# Kisah Hujan; dan Kau tentunya

Hey, sudahkah kau baca pesanku untukmu pagi ini?

Kubilang jangan lupa pakai jaket.

Terlalu singkatkah? Harusnya kau tahu, dibalik kalimat itu banyak yang kusampaikan padamu, kubilang kau harus jaga kesehatan, karena pagi ini cuaca teramat dingin, dan aku tahu kau akan mudah terserang alergi di cuaca macam ini. Kukatakan pula kau akan manis kalau mengenakannya, karena kali pertama kita bertemu aku menemukanmu dengan jaket abu-abu dan topi hijau itu.

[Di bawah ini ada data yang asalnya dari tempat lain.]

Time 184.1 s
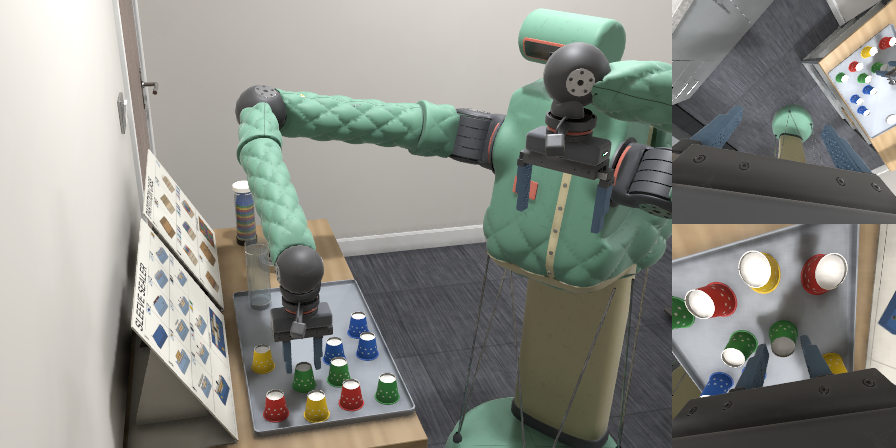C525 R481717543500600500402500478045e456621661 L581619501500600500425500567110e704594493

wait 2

Di hari berhujan, saat aku terguyur hujan, dan kau menyodorkan payung jingga itu di atas kepalaku.

Tahukah kau, selama ini kukira tak ada yang peduli padaku, kupikir bahkan jika aku berteriak kesakitan pun tukang becak akan tetap mengayuh pedalnya perlahan, dan gerobak siomay akan melaju begitu saja melewatiku. Jadi, ketika aku basah kuyup, sampai sepatuku penuh dengan air dan aku sudah kesulitan membuka mata karena hujan deras yang mengguyur bumi ini, kukira manusia di sekitarku akan tetap seperti sedia kala, berlalu lalang dengan kendaraannya, bermantel, berjaket, berhelm, kaca mobil tertutup rapat, ibu-ibu yang lewat sambil membawa payung besar menggandeng anaknya yang baru pulang TK melintas tanpa menengok padaku, bahkan seekor anjing Siberian Husky di depan sebuah rumah megah dengan rantai di leher hanya menatapku malas.

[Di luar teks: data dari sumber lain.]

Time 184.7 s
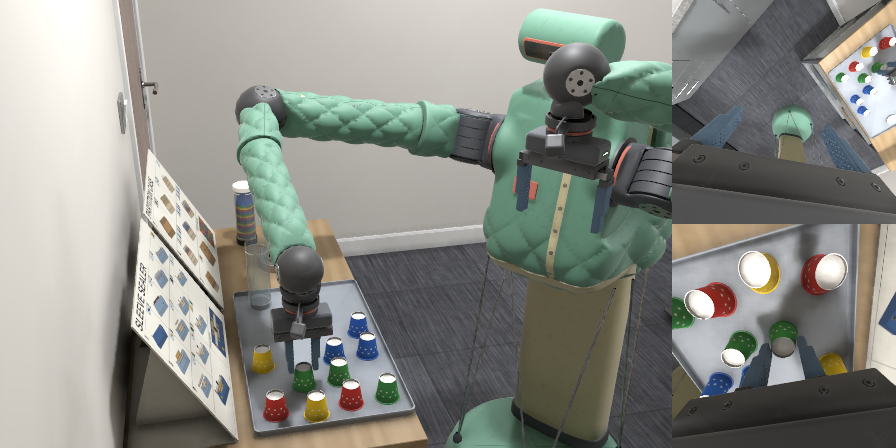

Kukira laju kakiku akan sama, aku melangkah dengan tergesa, kemudian yang selanjutnya terjadi akan seperti biasanya, aku mencapai kamar kosku dan mengguyur seluruh tubuhku. Seluruh tentu saja, termasuk sepatu kedsku, jaket parasut biruku, dan jeans belel yang lututnya kini sudah menunjukkan pertanda akan segera robek.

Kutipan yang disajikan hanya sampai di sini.